Jess jumps when Angel nudges her. “Oh yeah, just about to leave. We’ve got a party to plan for tonight. We’re having a party in our dorms, you should come.” She waves as Angel pulls her away, and she yells over her shoulder, “Invite your friends, too.”

“Another dorm party?” He lifts his brow with a soft smile, and I nod. “I was hoping you’d come back to my place tonight.” He dips down to kiss me again, but his lips never meet mine.

“Andrew,” a teary voice pulls him from me. And it’s the look in his eyes that confirm who it is. Tatum. “I need to talk to you.”

But he pulls me closer as he turns towards her. “What’s wrong?”

She doesn’t look like her. Her typically glowing skin is ashen, and her eyes are rimmed red and puffy from crying. Her soaked hair and clothes only adds to the sad girl in front of us.

Her eyes don’t leave him, though. She doesn’t acknowledge me. “Can we talk alone?”
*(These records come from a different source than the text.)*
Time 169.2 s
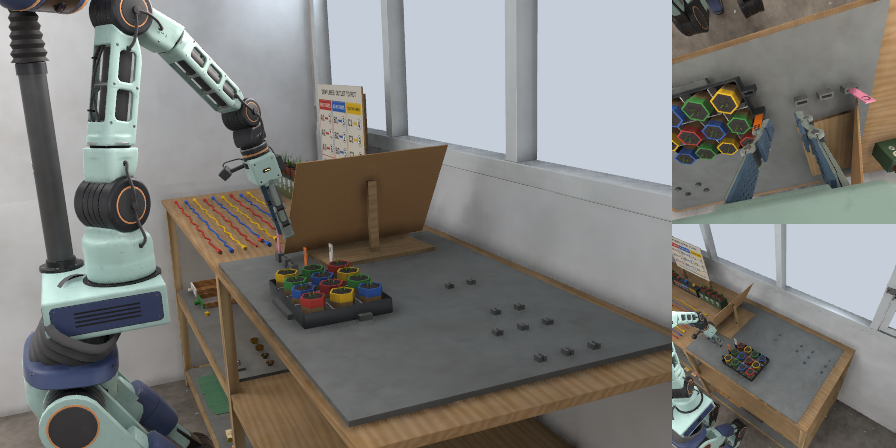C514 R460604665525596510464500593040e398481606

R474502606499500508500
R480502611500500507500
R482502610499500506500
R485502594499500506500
He shakes his head, his fingers gripping me even tighter, keeping me at his side. “Tatum, I’ve told you, I can’t do this anymore.”

“I’m pregnant,” she blurts out, her entire body moving towards him like a demand, but then she closes her mouth and stands up straight, pulling it all back in.

We’re all frozen in the moment, but Drew’s voice breaks through, a wavery whisper. “Who?”

“You,” she croaks, and the tears start pouring again. “Oh, Drew, it’s only ever been you.”

“You’re lying.” He’s stiff next to me, and I step back, his hands slipping away easily.

She covers her mouth and shakes her head, the rain mixing with her tears.

“I’m going to go.” I back away, unsure if I even spoke. They both only stare at the other.

But Drew nods his head without breaking his gaze from her, a small gesture that pushes the last inch of the blade into my heart.